Electrical Circuits - How does AC voltage/current propagate?

Question

Several years post grad, I've been studying from Halliday et al.'s "Physics Volume 2, 5ed." and various articles online including Network Analysis, particularly on Impedance (i.e. not a Homework question). I've come across the notion that AC voltage sources take the form:

$$V(t) := |V(t)|e^{j(\omega t+\phi_V)}.$$ If we assume one dimension of oscillation is along the wire that transmits the current, there is still a 2D disc cross-section that leaves a choice for the other oscillation direction. Am I missing something? How does AC voltage propagate?

If instead, we assumed it oscillated only in the cross-sectional directions, the electrons couldn't make it down the line to energize the other circuit elements? Any thoughts on this are appreciated

Answer 1

Why is the dimension of AC oscillation 2 and not 3?

An alternating current does not oscillate in 2 or 3 dimensions - it is an oscillation of voltage (or alternatively of current) which can be positive or negative but does not have a direction in 2 or 3 dimensional space. So AC only oscillates in one dimension.

However, it is useful to model an AC voltage mathematically as if it were the projection onto one axis of a point rotating around a circle in two-dimensional space. And a convenient way to represent this mathematically is to introduce a complex valued variable $e^{i \omega t}$ and then take the voltage to be proportional to the real valued component of this.

In the same way, a particle executing simple harmonic motion (such as a simple pendulum) only has one degree of freedom, so it is only oscillating in one dimension. But its displacement can be modelled mathematically as the real valued component of a complex valued variable which has two degrees of freedom. So we can represent the displacement $x(t)$ as the real valued part of $A e^{i \omega t}$ where $A$ is the pendulum's amplitude and $\frac {\omega}{2 \pi}$ is its frequency.

Answer 2

The " $A e ^ {i\omega t}$" formula is the equation for a helix; it has a real and imaginary extent, as well as propagating along a time axis. Imagine the projection of this kind of curve (picture a Slinky toy and observe its shadow on a wall); that's a sine wave.

The equation for a resistor current versus voltage is not time-dependent, but the equations for capacitors and inductors contain time derivative and time integrals, So, a network of those components requires a lot of math know-how to understand.
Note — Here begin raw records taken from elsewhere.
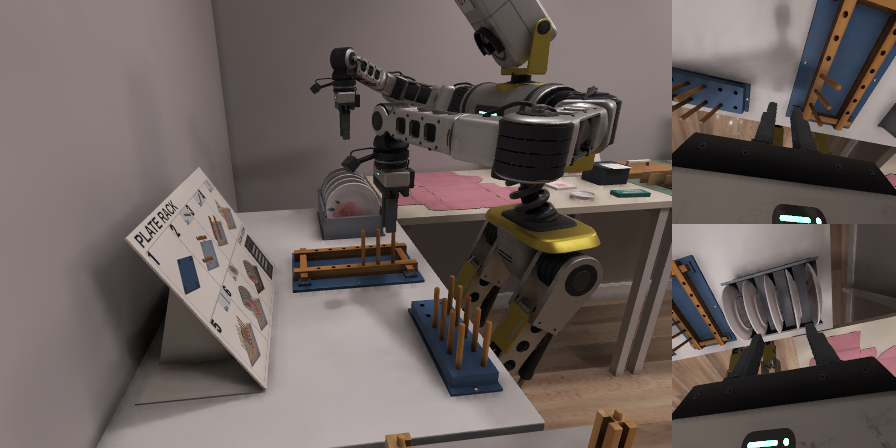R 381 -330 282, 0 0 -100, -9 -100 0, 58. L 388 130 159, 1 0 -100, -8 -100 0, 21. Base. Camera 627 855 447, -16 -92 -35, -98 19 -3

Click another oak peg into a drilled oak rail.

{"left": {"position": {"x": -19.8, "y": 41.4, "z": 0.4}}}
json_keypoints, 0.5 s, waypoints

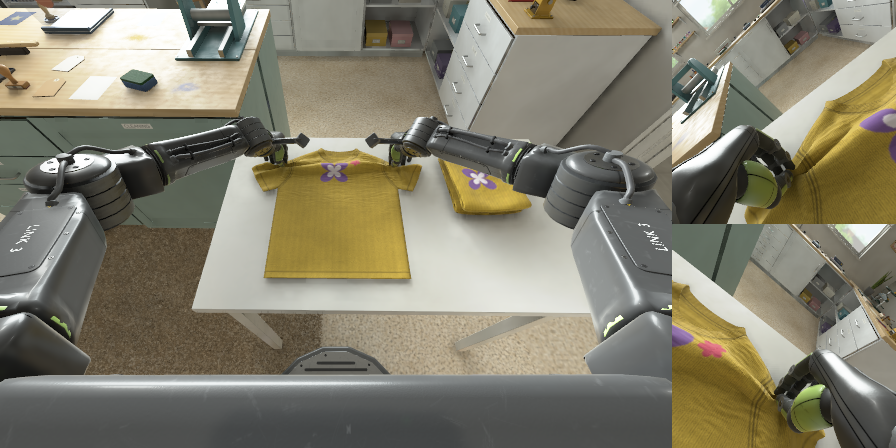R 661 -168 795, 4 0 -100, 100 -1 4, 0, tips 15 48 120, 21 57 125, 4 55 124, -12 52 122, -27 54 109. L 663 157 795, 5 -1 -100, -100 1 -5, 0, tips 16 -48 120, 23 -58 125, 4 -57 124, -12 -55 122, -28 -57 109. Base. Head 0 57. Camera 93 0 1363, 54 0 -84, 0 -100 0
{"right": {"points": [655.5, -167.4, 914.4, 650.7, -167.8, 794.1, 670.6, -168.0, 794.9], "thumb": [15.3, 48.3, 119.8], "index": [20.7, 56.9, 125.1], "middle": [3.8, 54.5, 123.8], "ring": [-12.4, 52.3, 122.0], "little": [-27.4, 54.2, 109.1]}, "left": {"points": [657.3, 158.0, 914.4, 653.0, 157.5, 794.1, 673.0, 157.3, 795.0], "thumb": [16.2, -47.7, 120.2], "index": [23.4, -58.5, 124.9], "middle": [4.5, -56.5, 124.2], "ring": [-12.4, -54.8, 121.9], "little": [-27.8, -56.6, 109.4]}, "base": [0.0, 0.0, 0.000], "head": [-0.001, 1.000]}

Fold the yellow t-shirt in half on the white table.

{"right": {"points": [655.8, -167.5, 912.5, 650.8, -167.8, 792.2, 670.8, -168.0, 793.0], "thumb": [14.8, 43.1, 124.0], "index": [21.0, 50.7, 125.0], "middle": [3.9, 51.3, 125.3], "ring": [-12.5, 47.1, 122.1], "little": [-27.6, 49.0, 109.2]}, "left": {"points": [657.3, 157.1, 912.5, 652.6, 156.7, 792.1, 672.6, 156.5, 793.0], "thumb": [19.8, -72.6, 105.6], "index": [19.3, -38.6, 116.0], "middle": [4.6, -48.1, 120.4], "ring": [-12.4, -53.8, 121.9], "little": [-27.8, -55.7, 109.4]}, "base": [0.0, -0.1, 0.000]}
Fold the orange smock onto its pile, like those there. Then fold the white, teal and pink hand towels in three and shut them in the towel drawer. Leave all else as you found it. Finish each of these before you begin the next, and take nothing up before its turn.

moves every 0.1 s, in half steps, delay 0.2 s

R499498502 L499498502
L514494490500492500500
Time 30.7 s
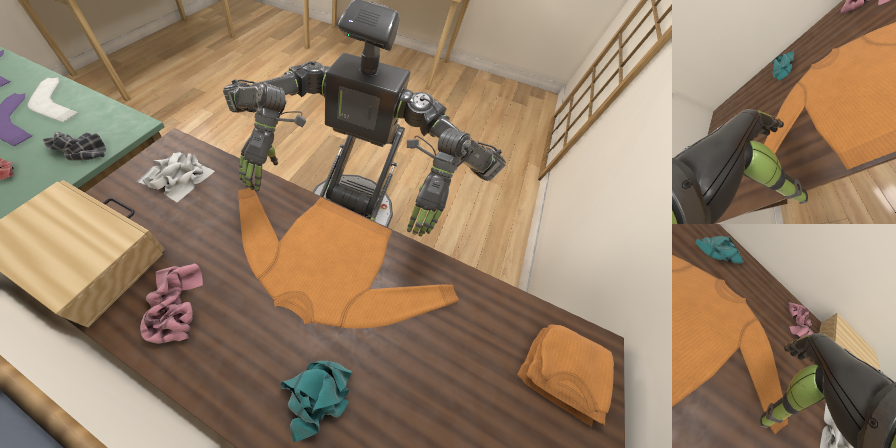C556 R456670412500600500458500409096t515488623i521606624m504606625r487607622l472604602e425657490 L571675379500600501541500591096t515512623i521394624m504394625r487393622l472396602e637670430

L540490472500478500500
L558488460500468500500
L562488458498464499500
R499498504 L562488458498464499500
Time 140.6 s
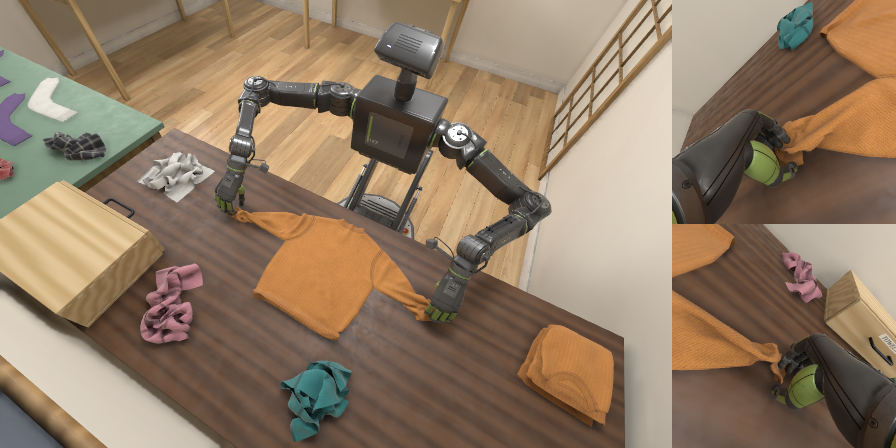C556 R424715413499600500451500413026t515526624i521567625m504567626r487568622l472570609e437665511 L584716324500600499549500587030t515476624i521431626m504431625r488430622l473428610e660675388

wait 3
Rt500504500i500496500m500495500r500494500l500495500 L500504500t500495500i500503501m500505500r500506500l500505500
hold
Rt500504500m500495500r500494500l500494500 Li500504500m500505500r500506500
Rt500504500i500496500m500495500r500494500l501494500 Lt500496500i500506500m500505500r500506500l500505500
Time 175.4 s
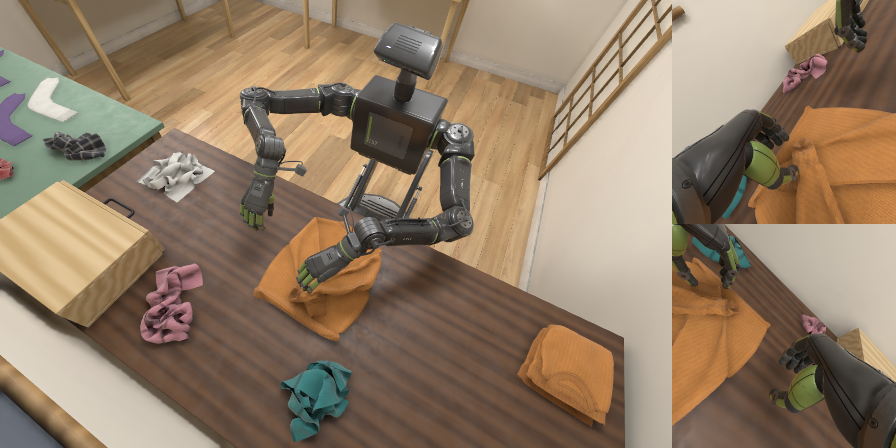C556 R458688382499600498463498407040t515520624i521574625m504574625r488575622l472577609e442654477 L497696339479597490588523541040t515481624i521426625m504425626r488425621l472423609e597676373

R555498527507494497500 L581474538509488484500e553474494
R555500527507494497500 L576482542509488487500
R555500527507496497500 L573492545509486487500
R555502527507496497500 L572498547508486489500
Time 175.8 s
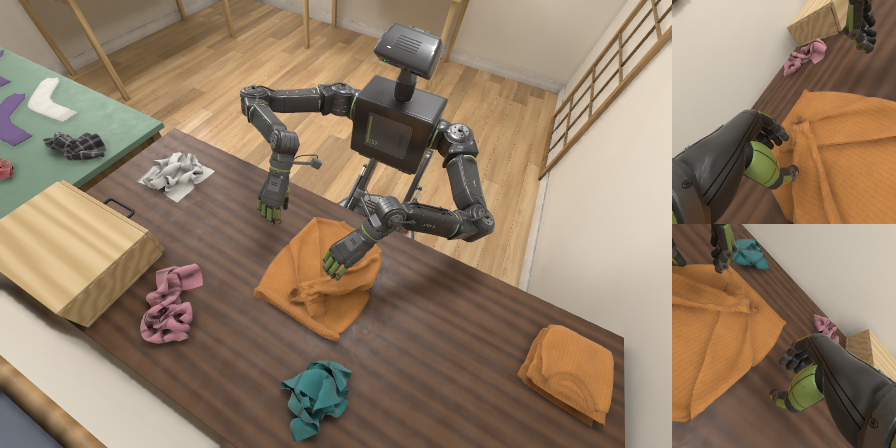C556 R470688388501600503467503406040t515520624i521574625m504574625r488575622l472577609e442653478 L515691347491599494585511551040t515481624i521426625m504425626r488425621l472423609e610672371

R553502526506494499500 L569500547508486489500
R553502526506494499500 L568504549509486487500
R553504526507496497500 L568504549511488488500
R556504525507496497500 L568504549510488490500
The use of the helix formulation is that the derivatives and integrals of AC sine wave components are in proportion to the imaginary parts of that helix (called also a gyrator). Those curves are contained in the helix's OTHER shadows, thus can be represented by simple linear equations. When one applies Kirchoff's rules for setting up equations, the stage is set for treating circuitry as if it were coupled linear equations, which has been well-studied: you make a matrix equation, and solve it (inverting a matrix, typically) in a mechanical fashion. Charles Proteus Steinmetz Theory and Calculation...taught this over a century ago, and half a century ago it was formulated into simulation software: SPICE, notably.
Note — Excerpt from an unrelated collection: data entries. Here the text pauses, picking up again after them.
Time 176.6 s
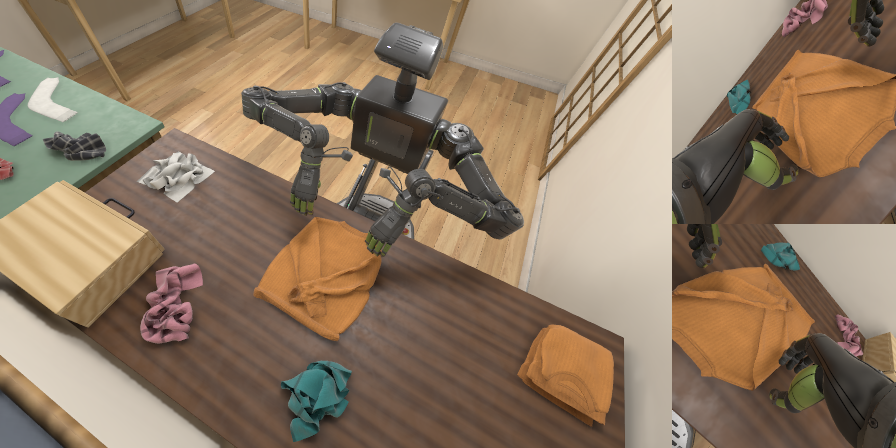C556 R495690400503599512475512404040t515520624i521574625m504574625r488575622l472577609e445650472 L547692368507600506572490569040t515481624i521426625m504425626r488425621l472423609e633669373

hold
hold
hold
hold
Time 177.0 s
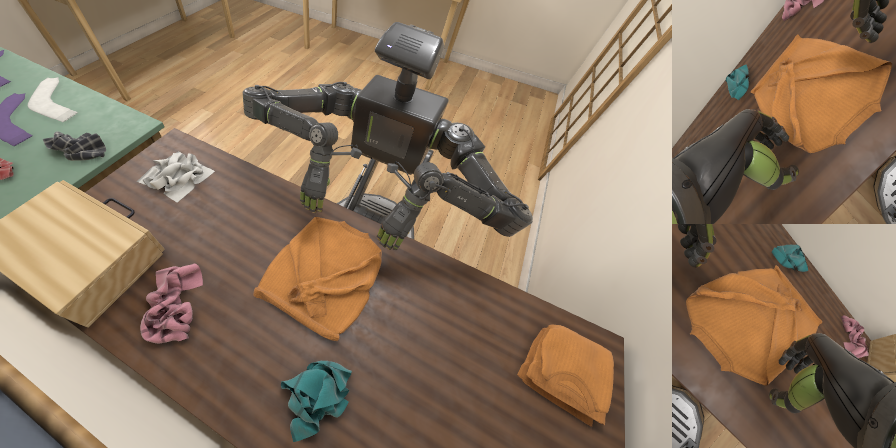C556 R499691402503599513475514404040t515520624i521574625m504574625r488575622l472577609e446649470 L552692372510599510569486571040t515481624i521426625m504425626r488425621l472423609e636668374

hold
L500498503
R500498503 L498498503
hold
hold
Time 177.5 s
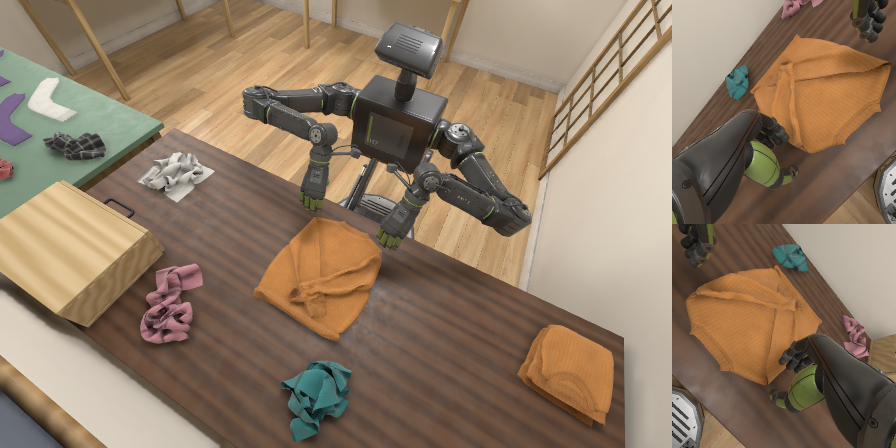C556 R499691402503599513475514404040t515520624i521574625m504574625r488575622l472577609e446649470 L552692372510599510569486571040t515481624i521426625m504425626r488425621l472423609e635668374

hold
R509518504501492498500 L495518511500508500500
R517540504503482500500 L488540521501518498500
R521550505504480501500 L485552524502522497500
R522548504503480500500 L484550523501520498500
Adding in diodes, transistors, vacuum tubes, spark gaps: that requires baby-step equation solving in a slightly different way, because those components are only linear for small signals over short timescales: your SPICE program may have to readjust every microsecond of time to a new matrix , adjusting the coefficients of the matrix for each new operating point of each curve (because those elements treat AC in a nonlinear way, and are best approximated by different linear equations at different times). That's called transient analysis, and takes lots of SPICE time to do well.

Answer 3

It does not propagate. AC steady state circuits belongs to the quasi-static regime. The values in voltage and current in the various branch of the circuit do not propagate with a finite time. They change instantaneously in the entire circuit, without transmission or retardation effects.
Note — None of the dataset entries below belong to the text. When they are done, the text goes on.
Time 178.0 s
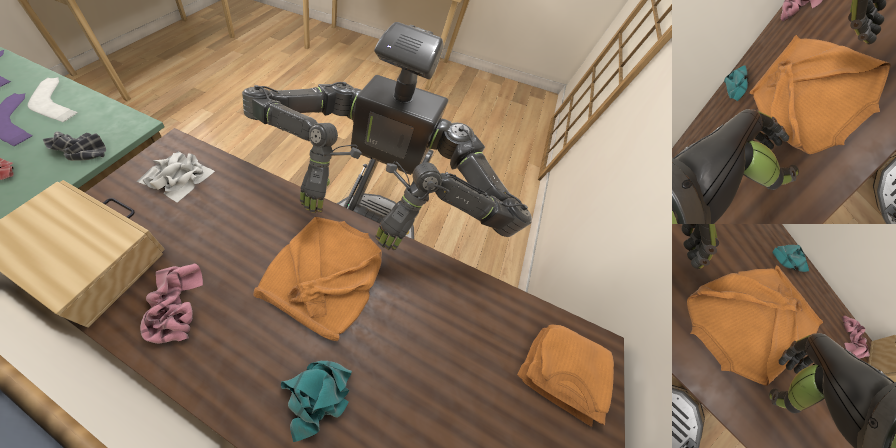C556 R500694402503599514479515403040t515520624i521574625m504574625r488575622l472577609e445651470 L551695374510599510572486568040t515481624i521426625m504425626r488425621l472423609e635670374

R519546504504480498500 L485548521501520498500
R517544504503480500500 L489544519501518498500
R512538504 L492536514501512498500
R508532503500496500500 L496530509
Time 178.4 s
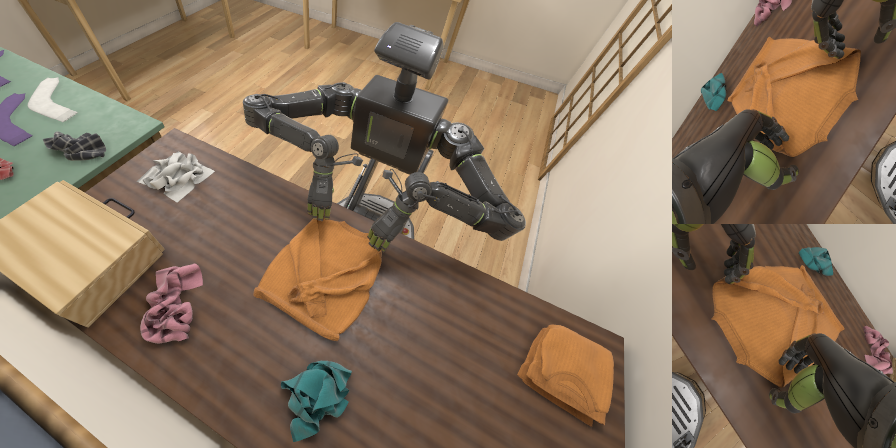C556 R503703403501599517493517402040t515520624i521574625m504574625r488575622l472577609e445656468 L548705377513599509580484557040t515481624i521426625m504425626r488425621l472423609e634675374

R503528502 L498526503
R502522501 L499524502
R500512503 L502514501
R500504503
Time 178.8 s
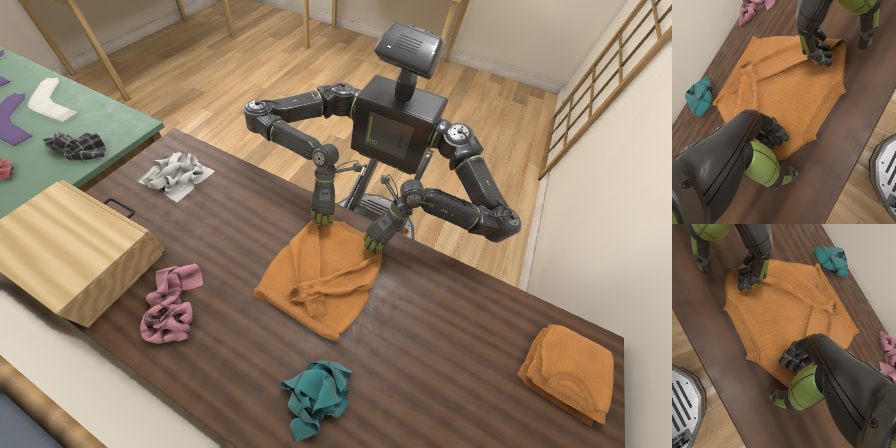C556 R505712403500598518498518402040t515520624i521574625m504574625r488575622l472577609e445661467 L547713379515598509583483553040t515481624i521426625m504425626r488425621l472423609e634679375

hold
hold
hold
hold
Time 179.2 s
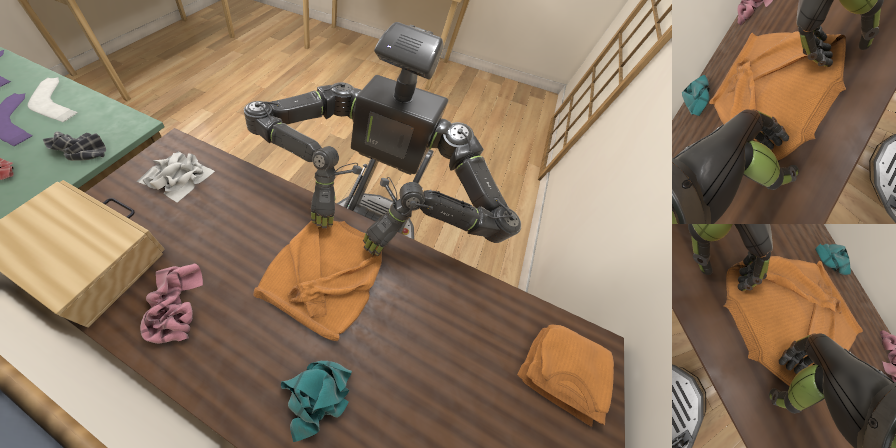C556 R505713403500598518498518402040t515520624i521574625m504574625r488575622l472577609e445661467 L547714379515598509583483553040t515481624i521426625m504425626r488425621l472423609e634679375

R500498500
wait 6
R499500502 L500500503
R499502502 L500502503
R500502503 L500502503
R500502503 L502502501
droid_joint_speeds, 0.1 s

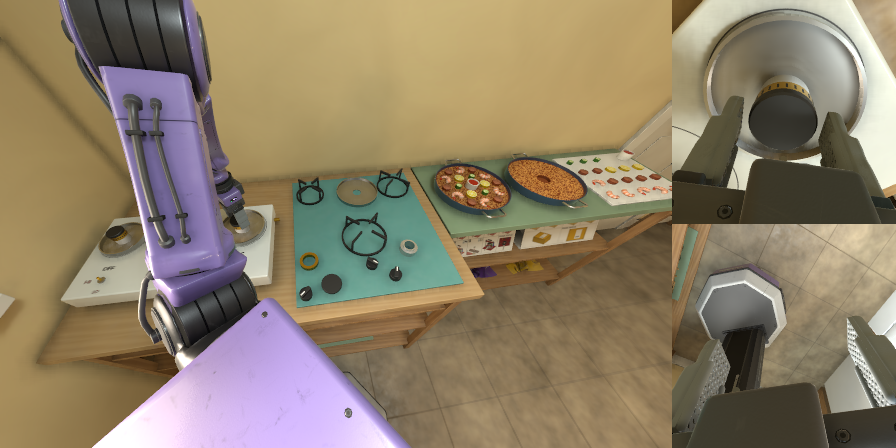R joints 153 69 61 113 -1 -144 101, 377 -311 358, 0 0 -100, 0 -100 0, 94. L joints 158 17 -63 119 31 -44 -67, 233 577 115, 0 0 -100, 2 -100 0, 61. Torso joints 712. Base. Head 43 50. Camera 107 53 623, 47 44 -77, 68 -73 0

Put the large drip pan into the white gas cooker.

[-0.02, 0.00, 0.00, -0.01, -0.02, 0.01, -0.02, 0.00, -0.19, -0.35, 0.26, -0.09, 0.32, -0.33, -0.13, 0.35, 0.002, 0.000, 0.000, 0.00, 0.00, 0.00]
Transmission lines show propagation. While still modeled by using lumped circuit elements (for each of which the respective quasi-static approximation - which uses incomplete Maxwell's equations - is still valid) they can show propagation in terms of the exchange of energy between adjacent lumped elements cells in a 'chain' that extends in the direction of the line.

A full-fledged EM description of the propagation would require all Maxwell's equations in their full form and it is usually too complex and numerically intensive to solve, so it is not the first choice to tackle this sort of problems. (And yet, if you were to have a light-second long, say one meter wide circuit with source and load facing each other in the middle, you'd better resort to the full EM simulation, because a transmission line model would miss the propagation in the transversal direction).